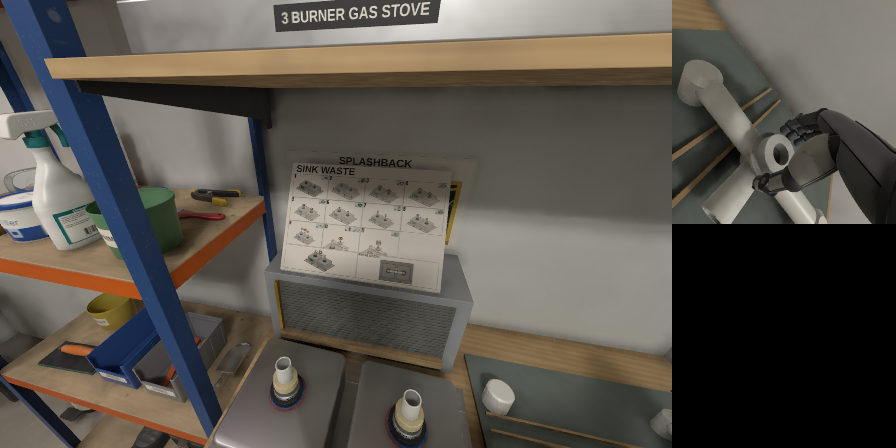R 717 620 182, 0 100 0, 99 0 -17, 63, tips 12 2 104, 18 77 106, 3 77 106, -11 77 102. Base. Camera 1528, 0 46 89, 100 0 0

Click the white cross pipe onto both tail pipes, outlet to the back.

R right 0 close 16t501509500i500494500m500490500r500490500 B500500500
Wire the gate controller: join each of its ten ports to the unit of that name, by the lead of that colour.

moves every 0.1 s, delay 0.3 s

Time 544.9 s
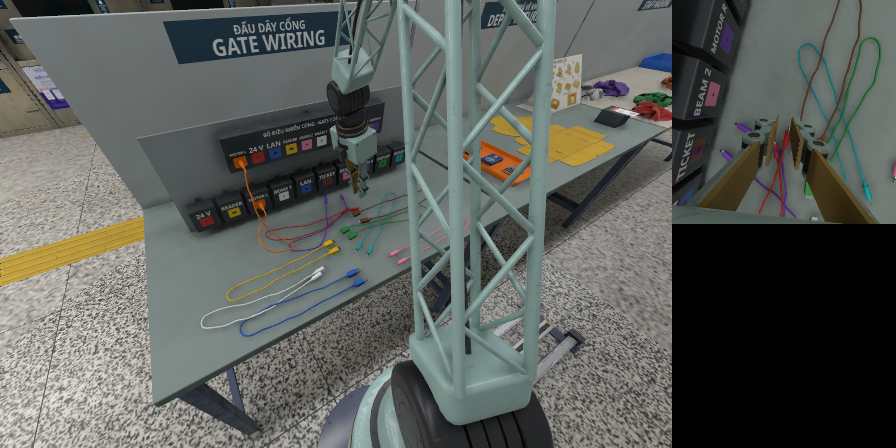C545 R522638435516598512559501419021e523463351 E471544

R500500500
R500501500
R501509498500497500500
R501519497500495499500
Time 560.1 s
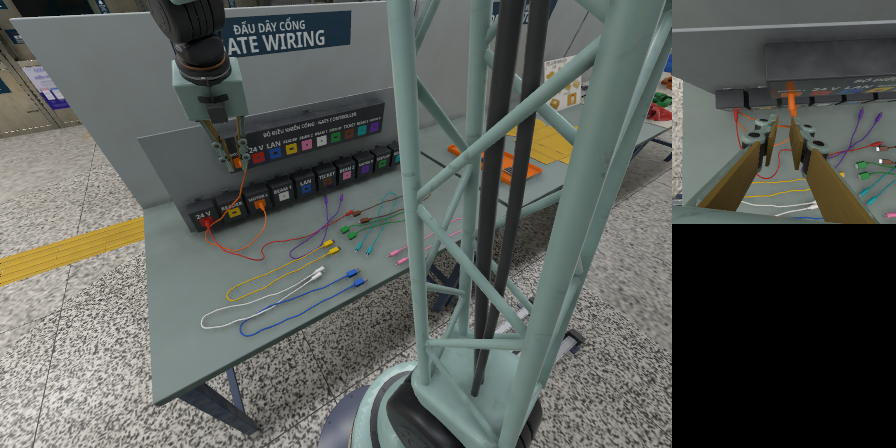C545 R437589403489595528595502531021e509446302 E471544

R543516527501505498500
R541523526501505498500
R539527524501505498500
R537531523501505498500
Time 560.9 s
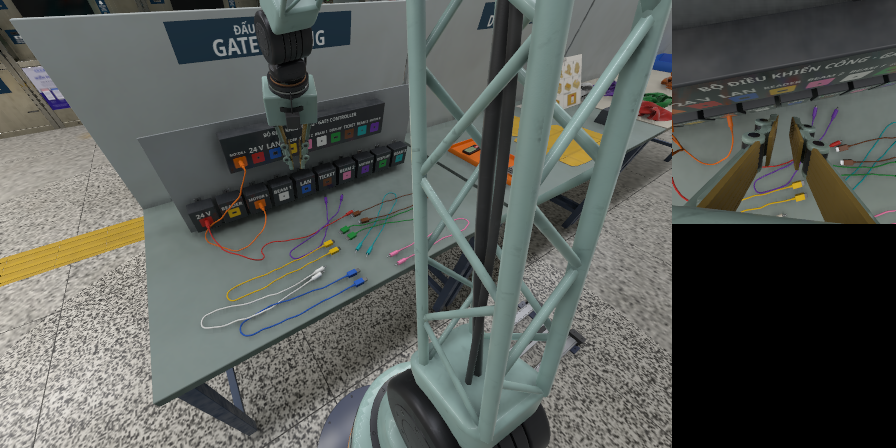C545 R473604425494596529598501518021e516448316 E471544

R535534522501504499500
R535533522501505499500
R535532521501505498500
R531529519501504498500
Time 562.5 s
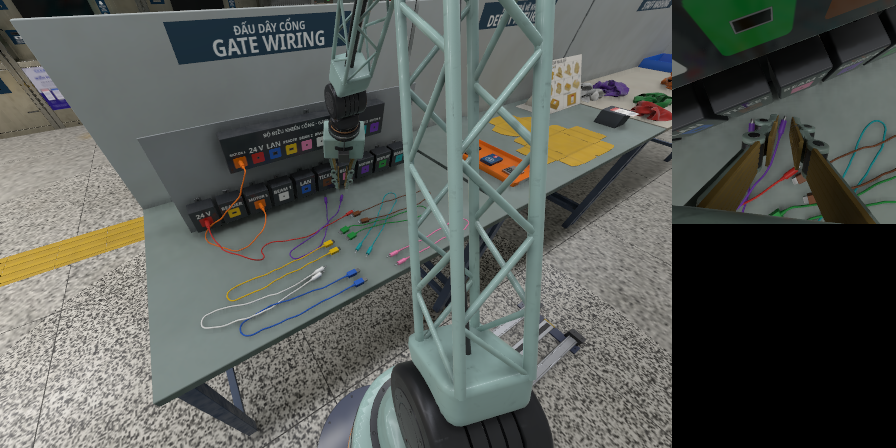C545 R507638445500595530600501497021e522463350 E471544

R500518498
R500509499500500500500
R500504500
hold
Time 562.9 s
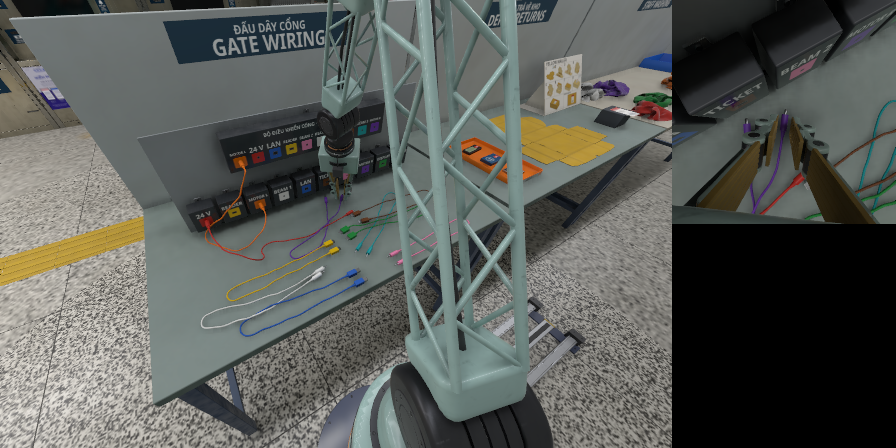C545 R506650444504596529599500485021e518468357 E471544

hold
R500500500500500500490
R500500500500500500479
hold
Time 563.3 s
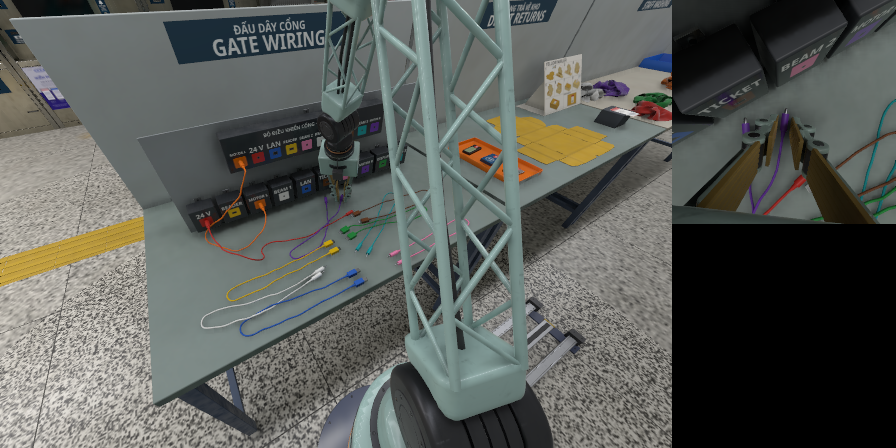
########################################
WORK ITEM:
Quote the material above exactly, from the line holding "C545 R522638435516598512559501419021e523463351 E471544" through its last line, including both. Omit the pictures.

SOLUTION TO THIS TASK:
C545 R522638435516598512559501419021e523463351 E471544

R500500500
R500501500
R501509498500497500500
R501519497500495499500
Time 560.1 s
C545 R437589403489595528595502531021e509446302 E471544

R543516527501505498500
R541523526501505498500
R539527524501505498500
R537531523501505498500
Time 560.9 s
C545 R473604425494596529598501518021e516448316 E471544

R535534522501504499500
R535533522501505499500
R535532521501505498500
R531529519501504498500
Time 562.5 s
C545 R507638445500595530600501497021e522463350 E471544

R500518498
R500509499500500500500
R500504500
hold
Time 562.9 s
C545 R506650444504596529599500485021e518468357 E471544

hold
R500500500500500500490
R500500500500500500479
hold
Time 563.3 s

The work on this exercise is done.